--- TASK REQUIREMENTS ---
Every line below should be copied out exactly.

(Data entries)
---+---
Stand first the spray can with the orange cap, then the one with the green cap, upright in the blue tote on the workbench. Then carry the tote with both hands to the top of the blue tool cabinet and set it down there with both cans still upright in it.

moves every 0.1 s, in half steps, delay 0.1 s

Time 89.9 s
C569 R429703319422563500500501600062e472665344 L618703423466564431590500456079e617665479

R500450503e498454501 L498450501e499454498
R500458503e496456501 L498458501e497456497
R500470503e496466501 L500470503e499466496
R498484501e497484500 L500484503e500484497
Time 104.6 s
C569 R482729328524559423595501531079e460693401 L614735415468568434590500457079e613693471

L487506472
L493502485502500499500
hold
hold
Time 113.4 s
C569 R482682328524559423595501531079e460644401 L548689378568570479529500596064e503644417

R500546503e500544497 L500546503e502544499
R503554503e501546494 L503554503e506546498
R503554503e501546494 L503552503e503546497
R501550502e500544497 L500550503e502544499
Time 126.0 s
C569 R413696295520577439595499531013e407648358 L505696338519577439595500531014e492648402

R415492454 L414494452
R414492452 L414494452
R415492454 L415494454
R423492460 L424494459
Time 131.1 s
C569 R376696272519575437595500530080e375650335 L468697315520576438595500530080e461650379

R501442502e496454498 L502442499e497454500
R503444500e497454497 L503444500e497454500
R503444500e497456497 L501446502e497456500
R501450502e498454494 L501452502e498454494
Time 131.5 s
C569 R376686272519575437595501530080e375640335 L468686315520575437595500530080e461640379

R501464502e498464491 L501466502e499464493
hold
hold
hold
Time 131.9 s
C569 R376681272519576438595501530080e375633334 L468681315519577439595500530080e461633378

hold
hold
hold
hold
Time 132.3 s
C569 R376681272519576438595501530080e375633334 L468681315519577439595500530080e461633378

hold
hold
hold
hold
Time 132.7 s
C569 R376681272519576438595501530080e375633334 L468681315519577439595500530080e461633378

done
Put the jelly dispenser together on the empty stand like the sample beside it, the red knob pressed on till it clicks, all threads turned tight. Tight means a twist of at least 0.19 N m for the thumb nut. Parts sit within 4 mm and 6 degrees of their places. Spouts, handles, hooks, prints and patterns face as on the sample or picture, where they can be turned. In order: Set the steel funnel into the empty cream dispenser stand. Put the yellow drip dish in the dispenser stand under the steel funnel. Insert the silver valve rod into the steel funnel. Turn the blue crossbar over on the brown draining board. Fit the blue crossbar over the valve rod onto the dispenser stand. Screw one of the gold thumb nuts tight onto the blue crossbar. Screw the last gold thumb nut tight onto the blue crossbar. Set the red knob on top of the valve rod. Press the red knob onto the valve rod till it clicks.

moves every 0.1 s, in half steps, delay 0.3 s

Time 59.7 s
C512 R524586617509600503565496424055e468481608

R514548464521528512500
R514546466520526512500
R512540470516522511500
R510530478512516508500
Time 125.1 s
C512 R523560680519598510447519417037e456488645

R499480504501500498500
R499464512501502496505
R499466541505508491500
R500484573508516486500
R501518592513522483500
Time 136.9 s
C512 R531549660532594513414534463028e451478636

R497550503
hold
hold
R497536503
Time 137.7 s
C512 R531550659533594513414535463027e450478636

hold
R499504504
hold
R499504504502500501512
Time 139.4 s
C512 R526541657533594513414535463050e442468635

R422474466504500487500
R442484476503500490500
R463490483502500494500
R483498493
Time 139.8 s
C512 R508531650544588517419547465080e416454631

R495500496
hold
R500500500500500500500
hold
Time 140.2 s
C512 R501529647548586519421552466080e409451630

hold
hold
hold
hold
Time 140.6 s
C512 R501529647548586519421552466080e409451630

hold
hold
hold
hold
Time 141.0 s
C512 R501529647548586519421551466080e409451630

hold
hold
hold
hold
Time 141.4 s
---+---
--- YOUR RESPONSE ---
Stand first the spray can with the orange cap, then the one with the green cap, upright in the blue tote on the workbench. Then carry the tote with both hands to the top of the blue tool cabinet and set it down there with both cans still upright in it.

moves every 0.1 s, in half steps, delay 0.1 s

Time 89.9 s
C569 R429703319422563500500501600062e472665344 L618703423466564431590500456079e617665479

R500450503e498454501 L498450501e499454498
R500458503e496456501 L498458501e497456497
R500470503e496466501 L500470503e499466496
R498484501e497484500 L500484503e500484497
Time 104.6 s
C569 R482729328524559423595501531079e460693401 L614735415468568434590500457079e613693471

L487506472
L493502485502500499500
hold
hold
Time 113.4 s
C569 R482682328524559423595501531079e460644401 L548689378568570479529500596064e503644417

R500546503e500544497 L500546503e502544499
R503554503e501546494 L503554503e506546498
R503554503e501546494 L503552503e503546497
R501550502e500544497 L500550503e502544499
Time 126.0 s
C569 R413696295520577439595499531013e407648358 L505696338519577439595500531014e492648402

R415492454 L414494452
R414492452 L414494452
R415492454 L415494454
R423492460 L424494459
Time 131.1 s
C569 R376696272519575437595500530080e375650335 L468697315520576438595500530080e461650379

R501442502e496454498 L502442499e497454500
R503444500e497454497 L503444500e497454500
R503444500e497456497 L501446502e497456500
R501450502e498454494 L501452502e498454494
Time 131.5 s
C569 R376686272519575437595501530080e375640335 L468686315520575437595500530080e461640379

R501464502e498464491 L501466502e499464493
hold
hold
hold
Time 131.9 s
C569 R376681272519576438595501530080e375633334 L468681315519577439595500530080e461633378

hold
hold
hold
hold
Time 132.3 s
C569 R376681272519576438595501530080e375633334 L468681315519577439595500530080e461633378

hold
hold
hold
hold
Time 132.7 s
C569 R376681272519576438595501530080e375633334 L468681315519577439595500530080e461633378

done
Put the jelly dispenser together on the empty stand like the sample beside it, the red knob pressed on till it clicks, all threads turned tight. Tight means a twist of at least 0.19 N m for the thumb nut. Parts sit within 4 mm and 6 degrees of their places. Spouts, handles, hooks, prints and patterns face as on the sample or picture, where they can be turned. In order: Set the steel funnel into the empty cream dispenser stand. Put the yellow drip dish in the dispenser stand under the steel funnel. Insert the silver valve rod into the steel funnel. Turn the blue crossbar over on the brown draining board. Fit the blue crossbar over the valve rod onto the dispenser stand. Screw one of the gold thumb nuts tight onto the blue crossbar. Screw the last gold thumb nut tight onto the blue crossbar. Set the red knob on top of the valve rod. Press the red knob onto the valve rod till it clicks.

moves every 0.1 s, in half steps, delay 0.3 s

Time 59.7 s
C512 R524586617509600503565496424055e468481608

R514548464521528512500
R514546466520526512500
R512540470516522511500
R510530478512516508500
Time 125.1 s
C512 R523560680519598510447519417037e456488645

R499480504501500498500
R499464512501502496505
R499466541505508491500
R500484573508516486500
R501518592513522483500
Time 136.9 s
C512 R531549660532594513414534463028e451478636

R497550503
hold
hold
R497536503
Time 137.7 s
C512 R531550659533594513414535463027e450478636

hold
R499504504
hold
R499504504502500501512
Time 139.4 s
C512 R526541657533594513414535463050e442468635

R422474466504500487500
R442484476503500490500
R463490483502500494500
R483498493
Time 139.8 s
C512 R508531650544588517419547465080e416454631

R495500496
hold
R500500500500500500500
hold
Time 140.2 s
C512 R501529647548586519421552466080e409451630

hold
hold
hold
hold
Time 140.6 s
C512 R501529647548586519421552466080e409451630

hold
hold
hold
hold
Time 141.0 s
C512 R501529647548586519421551466080e409451630

hold
hold
hold
hold
Time 141.4 s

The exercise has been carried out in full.